Abbildung 1: Verteilung der Literalität in der Bevölkerung. Quelle: Quelle: Universität Hamburg, LEO 2018 – Leben mit geringer Literalität. Basis: Deutsch sprechende Erwachsene (18-64 Jahre), n=7.192, gewichtet.

Wie macht sich eine geringe Literalität im Alltag beim Umgang mit Medien bemerkbar? Für die persönliche Mobilität stellt sich zum Beispiel die Frage, wie man sich Fahrkarten für den Öffentlichen Nahverkehr kauft. Hier präferieren gering literalisierte Erwachsene („Alpha 1 bis 3“) eher den Kauf im Verkehrsmittel selbst (22%) als Menschen mit guten Lese- und Schreibkompetenzen („über Alpha 4“: 14%), während es sich bei digitalen Ticketkäufen genau andersherum verhält (7% vs. 20%). Seltener ist bei gering literalisierten Erwachsenen auch die Nutzung von Internet-Tools für die Recherche von Adressen oder Wegbeschreibungen (37% vs. 44%). Gleiches gilt für die Informationssuche bei Themen wie Gesundheit, Hobby oder Erziehung (42% vs. 50%).

Weiterhin bestätigt sich, dass Menschen mit geringer Literalität auch im digitalen Umfeld deutlich seltener schriftliche Kommunikationsmittel verwenden. Dies gilt beispielsweise für das regelmäßige Schreiben von E-Mails (36% für „Alpha 1 bis 3“ vs. 72% für „über Alpha 4“), aber auch für das Schreiben von Kurznachrichten (z. B. WhatsApp oder SMS, 70% vs. 90%). Vergleichsweise häufig genutzt werden hingegen mündliche Formen der Kommunikation wie Sprachnachrichten oder Videotelefonie.

Abbildung 2: Verteilung der Literalität in der Bevölkerung. Quelle: Grotlüschen et. al. (2019) , S. 32.

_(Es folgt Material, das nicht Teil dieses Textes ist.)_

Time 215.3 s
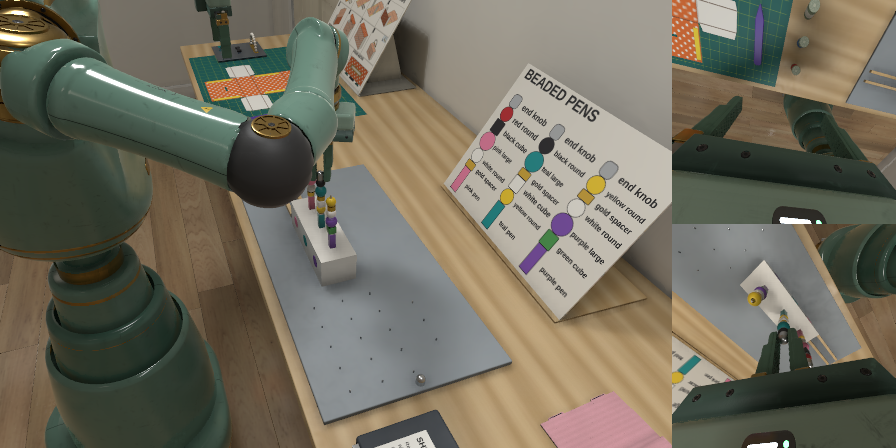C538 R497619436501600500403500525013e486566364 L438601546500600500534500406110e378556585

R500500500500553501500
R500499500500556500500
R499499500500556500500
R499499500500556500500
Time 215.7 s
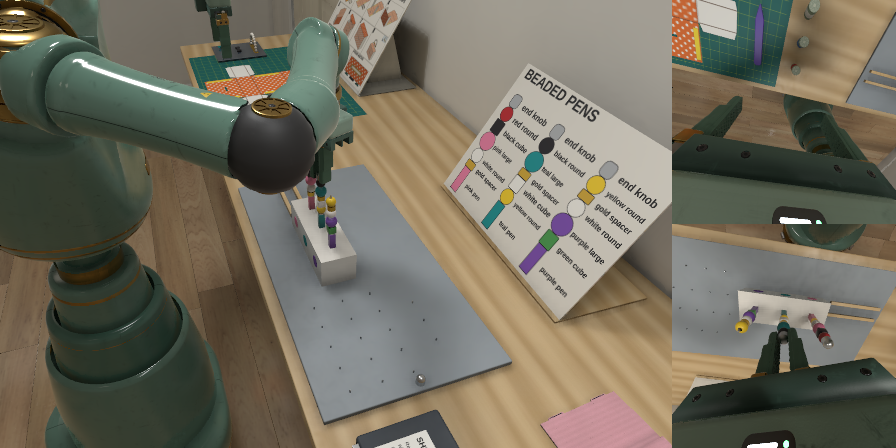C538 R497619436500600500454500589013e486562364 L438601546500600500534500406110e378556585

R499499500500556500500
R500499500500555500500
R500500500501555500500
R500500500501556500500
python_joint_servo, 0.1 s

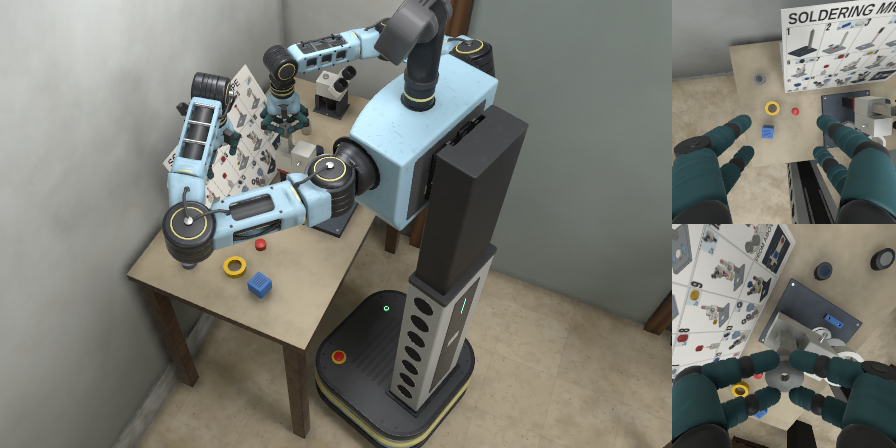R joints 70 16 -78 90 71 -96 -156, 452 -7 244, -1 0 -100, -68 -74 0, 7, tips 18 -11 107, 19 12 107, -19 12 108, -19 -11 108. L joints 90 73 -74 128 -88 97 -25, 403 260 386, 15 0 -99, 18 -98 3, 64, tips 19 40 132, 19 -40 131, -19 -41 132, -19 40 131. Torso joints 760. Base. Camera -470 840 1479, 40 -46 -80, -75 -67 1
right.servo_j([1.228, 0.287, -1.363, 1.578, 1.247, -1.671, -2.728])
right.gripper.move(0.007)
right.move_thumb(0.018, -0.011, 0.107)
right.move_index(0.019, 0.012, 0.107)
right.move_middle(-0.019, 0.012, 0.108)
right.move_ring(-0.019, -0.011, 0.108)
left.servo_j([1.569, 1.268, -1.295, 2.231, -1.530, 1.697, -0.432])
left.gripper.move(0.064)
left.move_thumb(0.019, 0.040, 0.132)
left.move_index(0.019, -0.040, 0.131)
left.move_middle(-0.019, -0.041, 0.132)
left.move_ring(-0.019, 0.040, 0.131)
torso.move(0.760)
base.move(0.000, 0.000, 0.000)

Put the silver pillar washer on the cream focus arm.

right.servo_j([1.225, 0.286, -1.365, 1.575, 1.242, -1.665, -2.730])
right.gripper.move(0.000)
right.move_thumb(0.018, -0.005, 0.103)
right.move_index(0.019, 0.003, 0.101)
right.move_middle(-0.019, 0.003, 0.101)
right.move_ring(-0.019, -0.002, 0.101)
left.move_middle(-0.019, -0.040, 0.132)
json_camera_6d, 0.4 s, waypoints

Digitale Grundbildung für gesellschaftliche Teilhabe

Betroffene bestätigen, dass sie sehr darunter leiden, ihre geringe Lese- und Schreibkompetenz vor Freunden und Kollegen zu verbergen. In vielerlei Beziehung fühlen sie sich „vom Leben abgehängt“. Der Besuch eines „Alpha-Kurses“ bedeutet für sie, eine große Hemmschwelle zu überwinden. Dabei haben viele Träger der Erwachsenenbildung etablierte Angebote zum Thema „Grundbildung“ im Portfolio. Der Bundesverband Alphabetisierung und Grundbildung führt in seiner Datenbank 1.134 Bildungsinstitutionen, die auf diesem Gebiet aktiv sind. Es existieren auch verschiedene digitale Angebote wie das Volkshochschul-Lernportal „Schreiben, Lesen, Rechnen“, die sowohl Selbstlernen ermöglichen als auch in Präsenzkurse integriert werden können.

Hier lohnt sich erstens, noch intensiver darüber nachzudenken, wie der Zugang zu Grundbildungsangeboten auch digital – und damit niedrigschwellig – verbessert werden kann. Und zweitens gilt es, neben Lesen und Schreiben auch die Vermittlung digitaler Grundfertigkeiten systematisch in solche Schulungen zu integrieren. Auch sie sind heutzutage unverzichtbare Grundlage für gesellschaftliche Teilhabe aller Menschen.